Authentizität kommt eben von griechisch Autos=selbst, und ob nun zwei oder 200 ORF-Redakteure twittern, bleibt das ganze Unterfangen, wenn sie nicht selber denken können – geschweige denn wollen – ein wenig fruchtlos. Zum Teil fehlende journalistische Kompetenz in den Windschatten von twitternder Schnelligkeit zu setzen und durch virales Nachahmen zu kompensieren, wird nur kurzfristig helfen und im Endeffekt die Lage verschlimmern. So wie wenn die DDR die digitale Revolution noch miterlebt hätte: also ein Ossi-China.
Eine ehrliche Extrawurst hat eben seinen Reiz. Und kann im Rahmen seines Milieus durchaus den Bedürfnissen angepasst werden.
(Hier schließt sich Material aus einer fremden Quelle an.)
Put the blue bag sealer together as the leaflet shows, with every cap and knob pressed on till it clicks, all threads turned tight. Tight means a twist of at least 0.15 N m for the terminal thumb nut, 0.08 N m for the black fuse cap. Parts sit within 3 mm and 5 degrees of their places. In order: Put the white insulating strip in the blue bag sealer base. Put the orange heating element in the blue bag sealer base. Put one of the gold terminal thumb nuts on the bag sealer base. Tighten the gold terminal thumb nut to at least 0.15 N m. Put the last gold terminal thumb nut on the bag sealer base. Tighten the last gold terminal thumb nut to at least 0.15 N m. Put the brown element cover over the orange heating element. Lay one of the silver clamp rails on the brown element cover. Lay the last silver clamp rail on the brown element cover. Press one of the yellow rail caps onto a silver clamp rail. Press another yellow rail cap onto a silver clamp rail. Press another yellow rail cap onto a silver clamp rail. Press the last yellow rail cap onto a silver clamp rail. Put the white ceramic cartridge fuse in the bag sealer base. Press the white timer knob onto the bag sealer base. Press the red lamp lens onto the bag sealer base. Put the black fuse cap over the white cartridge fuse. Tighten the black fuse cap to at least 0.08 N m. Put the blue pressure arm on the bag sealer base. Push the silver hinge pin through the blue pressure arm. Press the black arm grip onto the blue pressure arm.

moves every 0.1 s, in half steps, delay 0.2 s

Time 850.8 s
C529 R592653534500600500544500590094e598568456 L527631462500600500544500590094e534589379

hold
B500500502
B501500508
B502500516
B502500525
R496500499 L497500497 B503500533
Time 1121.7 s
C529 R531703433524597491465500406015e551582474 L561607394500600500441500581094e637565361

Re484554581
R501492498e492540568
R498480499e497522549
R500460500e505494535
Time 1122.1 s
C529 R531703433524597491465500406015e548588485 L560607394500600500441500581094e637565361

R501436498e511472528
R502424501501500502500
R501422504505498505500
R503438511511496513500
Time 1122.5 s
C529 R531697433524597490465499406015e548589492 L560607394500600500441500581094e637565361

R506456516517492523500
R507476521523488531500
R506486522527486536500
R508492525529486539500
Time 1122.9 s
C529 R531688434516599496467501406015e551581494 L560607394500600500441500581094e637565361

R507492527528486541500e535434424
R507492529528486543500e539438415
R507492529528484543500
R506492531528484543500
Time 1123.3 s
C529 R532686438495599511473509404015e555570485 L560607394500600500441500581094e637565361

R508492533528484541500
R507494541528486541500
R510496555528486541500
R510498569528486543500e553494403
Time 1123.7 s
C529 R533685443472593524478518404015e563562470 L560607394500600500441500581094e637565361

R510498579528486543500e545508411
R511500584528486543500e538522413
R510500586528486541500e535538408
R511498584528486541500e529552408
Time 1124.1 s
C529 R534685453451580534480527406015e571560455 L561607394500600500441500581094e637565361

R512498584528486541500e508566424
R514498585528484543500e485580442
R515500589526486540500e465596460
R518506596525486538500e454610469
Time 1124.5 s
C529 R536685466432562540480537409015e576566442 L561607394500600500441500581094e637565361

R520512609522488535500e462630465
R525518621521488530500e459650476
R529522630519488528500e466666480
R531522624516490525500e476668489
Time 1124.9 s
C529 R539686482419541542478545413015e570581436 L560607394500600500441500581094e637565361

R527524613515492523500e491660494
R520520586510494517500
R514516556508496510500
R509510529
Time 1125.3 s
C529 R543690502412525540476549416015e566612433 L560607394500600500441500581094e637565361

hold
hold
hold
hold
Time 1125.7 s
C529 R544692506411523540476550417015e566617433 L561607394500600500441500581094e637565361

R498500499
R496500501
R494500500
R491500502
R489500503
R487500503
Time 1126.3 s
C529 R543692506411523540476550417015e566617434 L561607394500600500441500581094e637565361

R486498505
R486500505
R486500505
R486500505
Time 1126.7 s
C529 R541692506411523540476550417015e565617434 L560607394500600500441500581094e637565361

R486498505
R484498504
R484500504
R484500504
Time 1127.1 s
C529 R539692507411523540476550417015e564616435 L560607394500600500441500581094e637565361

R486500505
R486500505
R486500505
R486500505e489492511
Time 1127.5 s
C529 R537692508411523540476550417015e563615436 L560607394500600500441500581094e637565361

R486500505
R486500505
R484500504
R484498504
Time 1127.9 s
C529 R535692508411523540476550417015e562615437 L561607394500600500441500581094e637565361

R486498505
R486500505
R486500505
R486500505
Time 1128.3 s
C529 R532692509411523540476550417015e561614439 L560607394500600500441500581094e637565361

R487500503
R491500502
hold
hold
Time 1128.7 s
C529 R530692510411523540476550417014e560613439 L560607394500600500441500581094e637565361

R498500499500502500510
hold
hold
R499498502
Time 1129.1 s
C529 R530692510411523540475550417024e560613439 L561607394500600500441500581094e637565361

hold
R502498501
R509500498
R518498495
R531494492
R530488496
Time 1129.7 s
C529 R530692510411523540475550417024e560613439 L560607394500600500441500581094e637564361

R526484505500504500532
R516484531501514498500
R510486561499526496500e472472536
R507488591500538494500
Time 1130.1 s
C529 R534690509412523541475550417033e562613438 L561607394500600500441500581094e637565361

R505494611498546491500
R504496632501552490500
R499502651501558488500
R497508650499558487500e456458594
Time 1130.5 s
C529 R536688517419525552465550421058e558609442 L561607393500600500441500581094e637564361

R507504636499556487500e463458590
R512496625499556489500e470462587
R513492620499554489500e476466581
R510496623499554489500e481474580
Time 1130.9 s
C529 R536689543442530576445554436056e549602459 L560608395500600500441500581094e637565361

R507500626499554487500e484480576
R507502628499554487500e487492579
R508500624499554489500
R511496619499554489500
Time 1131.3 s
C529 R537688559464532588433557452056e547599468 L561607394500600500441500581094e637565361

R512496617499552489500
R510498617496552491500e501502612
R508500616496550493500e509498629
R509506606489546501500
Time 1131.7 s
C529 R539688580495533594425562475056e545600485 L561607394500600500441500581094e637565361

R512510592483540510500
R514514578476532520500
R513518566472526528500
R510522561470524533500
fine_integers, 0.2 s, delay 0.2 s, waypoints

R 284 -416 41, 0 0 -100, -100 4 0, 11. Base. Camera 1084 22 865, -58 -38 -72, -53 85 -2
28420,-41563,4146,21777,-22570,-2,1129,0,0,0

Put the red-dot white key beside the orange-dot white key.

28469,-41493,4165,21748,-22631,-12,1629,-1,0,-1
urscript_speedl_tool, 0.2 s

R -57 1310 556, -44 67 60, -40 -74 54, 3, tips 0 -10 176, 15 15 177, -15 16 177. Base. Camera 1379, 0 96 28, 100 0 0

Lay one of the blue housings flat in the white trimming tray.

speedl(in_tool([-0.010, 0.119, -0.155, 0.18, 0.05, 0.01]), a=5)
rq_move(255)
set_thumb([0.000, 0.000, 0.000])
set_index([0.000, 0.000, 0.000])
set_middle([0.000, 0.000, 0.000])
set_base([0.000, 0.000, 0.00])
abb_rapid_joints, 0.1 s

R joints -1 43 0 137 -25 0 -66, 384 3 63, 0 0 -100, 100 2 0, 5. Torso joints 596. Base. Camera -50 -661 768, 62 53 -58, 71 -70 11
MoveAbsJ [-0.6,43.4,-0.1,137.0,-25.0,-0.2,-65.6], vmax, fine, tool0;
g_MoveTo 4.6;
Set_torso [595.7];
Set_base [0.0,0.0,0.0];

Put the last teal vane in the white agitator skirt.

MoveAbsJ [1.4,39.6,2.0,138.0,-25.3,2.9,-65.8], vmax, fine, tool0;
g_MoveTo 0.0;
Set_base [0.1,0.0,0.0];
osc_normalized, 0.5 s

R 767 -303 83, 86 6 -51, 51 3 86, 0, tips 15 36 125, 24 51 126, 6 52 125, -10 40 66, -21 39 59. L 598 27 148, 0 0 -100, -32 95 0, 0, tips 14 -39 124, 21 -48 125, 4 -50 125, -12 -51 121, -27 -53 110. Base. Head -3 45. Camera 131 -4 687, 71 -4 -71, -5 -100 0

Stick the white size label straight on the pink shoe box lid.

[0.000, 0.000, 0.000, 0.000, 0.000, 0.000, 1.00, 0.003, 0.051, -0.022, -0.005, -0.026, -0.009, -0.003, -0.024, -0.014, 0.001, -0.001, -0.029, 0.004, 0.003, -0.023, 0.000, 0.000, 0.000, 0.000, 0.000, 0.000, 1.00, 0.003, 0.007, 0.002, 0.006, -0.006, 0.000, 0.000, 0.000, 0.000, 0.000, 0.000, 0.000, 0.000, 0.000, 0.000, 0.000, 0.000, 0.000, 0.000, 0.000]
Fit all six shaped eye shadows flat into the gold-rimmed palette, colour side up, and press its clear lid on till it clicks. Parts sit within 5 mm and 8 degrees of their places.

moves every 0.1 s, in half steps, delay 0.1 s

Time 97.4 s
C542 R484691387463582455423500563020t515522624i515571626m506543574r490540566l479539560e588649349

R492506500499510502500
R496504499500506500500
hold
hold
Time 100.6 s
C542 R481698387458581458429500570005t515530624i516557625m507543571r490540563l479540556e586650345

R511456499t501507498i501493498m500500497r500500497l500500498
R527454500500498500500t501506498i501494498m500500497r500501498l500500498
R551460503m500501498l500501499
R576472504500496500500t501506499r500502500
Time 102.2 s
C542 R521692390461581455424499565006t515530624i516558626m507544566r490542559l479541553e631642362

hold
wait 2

Ihn jedoch mit Rucola zu pimpen, ist nur für Leute, die ob ihrer Herkunft Komplexe haben oder die nichts vom Essen verstehen, eben jene, die glauben, dass in der italienischen Küche Basilikum wichtiger wäre als Petersilie. Weil sie es irgendwo in einem Food-Blog gelesen haben.